Thank you for fixing.

So the epoxy cured (it was a fast cure kind - 5 minutes working time and 8 hours cure, though I doubled that just to be safe). The epoxy disk held. But (of course there's a but!), the screw turned inside the wheel instead of the wheel turning. Basically, it turned as designed twice and then the screw was too loose, so when the motor rotated, the wheel didn't turn.

I've made a new wheel so the screw threads will be tighter (the last version had been through lots of screwing and unscrewing by this point) and sealed the threads with gorilla glue instead of epoxy this time. My internet research suggested gorilla glue is best for shear force.

Let's hope this is the final iteration.

CrossRoads:
Epoxy - can bake at low temp for a couple hours, 125F to 150F, to cure it faster.
I do that with some thermal epoxy we encapsulate boards in - otherwise the cure time is weeks.
Toaster oven in the garage this time of year, out on the back porch otherwise.

Not to hijack the thread... but...

CR... do you use any specific epoxy for this or just standard 2 part epoxy? I have some RC boat parts that will be load bearing (boom vang and others) that will get wrapped tightly in twine and epoxied for reinforcement. last season, the epoxy never cured right (mismix on the 2 part and length of time), but other parts of the setup will be sensitive to heat (wood and plastic).

Here's what I'd try to extend the servo shaft:

  1. First - take the servo apart; basically just the top off, then carefully remove the output gear - the design of the servo will influence this step, so be careful. If it doesn't look like it can be done, then you might need another method.

  2. Once you have the output shaft gear removed, get a piece of brass tubing slightly larger than the output shaft, from a hobby and crafts store (or similar); a snug fit on the shaft would be best. Cut a piece of the tubing off (using a tubing cutter), as long as you need for your axle.

  3. Fit the tube over the output shaft on the gear, then make a mark on the tubing about halfway between the end of the shaft and the end of the tubing.

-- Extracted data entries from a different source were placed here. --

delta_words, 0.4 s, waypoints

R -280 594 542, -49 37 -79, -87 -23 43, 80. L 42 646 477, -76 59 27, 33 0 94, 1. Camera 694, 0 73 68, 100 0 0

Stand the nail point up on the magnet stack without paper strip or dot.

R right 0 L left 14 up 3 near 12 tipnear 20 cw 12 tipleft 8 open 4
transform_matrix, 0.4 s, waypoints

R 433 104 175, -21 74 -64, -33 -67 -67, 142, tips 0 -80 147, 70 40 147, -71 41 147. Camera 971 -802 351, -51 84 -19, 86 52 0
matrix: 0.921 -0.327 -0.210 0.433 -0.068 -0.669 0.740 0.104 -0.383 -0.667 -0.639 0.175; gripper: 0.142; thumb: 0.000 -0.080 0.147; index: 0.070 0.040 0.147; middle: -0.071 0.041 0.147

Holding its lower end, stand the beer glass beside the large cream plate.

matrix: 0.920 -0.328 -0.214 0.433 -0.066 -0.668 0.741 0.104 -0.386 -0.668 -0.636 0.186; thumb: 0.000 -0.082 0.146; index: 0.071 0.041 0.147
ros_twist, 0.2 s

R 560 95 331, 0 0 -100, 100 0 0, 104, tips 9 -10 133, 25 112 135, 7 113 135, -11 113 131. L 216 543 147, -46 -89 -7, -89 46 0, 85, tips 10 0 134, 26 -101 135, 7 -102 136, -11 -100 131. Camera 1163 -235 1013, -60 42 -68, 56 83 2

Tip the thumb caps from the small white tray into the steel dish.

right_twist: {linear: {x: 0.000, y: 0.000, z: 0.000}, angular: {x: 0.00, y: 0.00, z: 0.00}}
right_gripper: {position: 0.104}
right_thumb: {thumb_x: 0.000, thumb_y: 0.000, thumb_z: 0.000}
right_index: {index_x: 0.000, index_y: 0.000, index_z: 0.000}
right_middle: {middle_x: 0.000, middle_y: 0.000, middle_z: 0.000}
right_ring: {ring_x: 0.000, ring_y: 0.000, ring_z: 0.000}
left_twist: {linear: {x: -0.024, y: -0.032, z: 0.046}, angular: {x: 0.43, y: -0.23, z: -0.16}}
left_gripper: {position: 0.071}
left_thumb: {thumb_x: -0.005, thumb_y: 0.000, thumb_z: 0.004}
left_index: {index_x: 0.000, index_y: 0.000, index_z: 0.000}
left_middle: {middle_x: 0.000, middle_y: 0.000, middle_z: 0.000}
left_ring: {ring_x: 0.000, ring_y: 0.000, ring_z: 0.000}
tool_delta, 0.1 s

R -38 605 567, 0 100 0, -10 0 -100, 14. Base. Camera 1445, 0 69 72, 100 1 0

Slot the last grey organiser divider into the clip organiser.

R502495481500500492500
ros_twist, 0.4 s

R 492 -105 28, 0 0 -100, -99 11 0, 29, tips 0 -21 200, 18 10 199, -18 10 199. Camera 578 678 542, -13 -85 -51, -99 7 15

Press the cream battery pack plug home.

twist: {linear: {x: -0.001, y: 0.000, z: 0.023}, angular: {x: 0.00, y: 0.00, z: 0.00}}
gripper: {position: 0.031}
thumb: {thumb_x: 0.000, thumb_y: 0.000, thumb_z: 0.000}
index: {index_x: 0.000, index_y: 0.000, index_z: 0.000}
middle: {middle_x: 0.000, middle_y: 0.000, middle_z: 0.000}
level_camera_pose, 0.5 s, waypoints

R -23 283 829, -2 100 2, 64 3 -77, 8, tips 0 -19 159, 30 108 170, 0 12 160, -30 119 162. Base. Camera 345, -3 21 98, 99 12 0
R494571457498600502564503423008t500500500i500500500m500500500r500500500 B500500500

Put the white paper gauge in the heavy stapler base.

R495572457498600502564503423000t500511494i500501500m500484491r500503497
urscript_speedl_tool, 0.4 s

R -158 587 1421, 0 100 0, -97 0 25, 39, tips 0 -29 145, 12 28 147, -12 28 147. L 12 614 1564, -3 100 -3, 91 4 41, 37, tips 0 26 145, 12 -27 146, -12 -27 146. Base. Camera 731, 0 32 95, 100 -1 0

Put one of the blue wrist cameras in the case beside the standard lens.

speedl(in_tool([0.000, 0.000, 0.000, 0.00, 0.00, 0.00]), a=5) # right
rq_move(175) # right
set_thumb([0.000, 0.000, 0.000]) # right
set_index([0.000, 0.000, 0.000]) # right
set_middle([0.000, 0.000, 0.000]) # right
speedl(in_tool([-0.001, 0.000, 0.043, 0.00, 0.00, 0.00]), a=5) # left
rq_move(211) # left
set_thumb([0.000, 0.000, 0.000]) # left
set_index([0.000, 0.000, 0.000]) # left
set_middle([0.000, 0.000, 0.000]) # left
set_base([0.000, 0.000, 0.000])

  4. Remove the tube, then fit a piece of doweling inside the tube (you can get this at the hobby shop as well) - the dowel should be a snug, but not tight fit.

  5. Now - using your mark as a guide, take a small nail and use a hammer to "indent" the mark - don't hammer through it - you're just making a guide detent.

  6. Then - use a small drill (a hobby drill press would be best, but it can be done with a dremel tool and a small drill bit - provided you put the piece in a vice, and hold the drill perfectly vertical) to drill through the tube, dowel, and other side of the tube - the detent you made in step 5. Clean up any burrs from the drilling, and remove the dowel from the tube.

  7. Fit the tube over the end of the servo gear output shaft. Using the holes as a guide, drill through the shaft (slowly and carefully - don't rush it). The plastic should be soft enough to make this fairly easy.

  8. Remove the tubing from the shaft, then reassemble the servo with the now drilled gear output shaft.

  9. Replace the tubing over the output shaft, aligning the holds. Install a small pin (a small brad nail would work OK) through the hole.

There's the shaft extension. The tubing can serve as the axle; the brad keeps the tubing secured and rotating with the servo output shaft.

If you wanted a solid axle, shorten the tube (so only a cm or so extends away from the servo), and get a piece of brass rod (hobby store again) that will slip-fit inside the tubing. With the tubing off the servo, slip the brass rod inside the tubing slightly, then use a small torch to flow solder in the gap between the rod and the tubing (capillary action will draw the solder in). Let it cool, then re-attach the tube to the servo output shaft with the pin.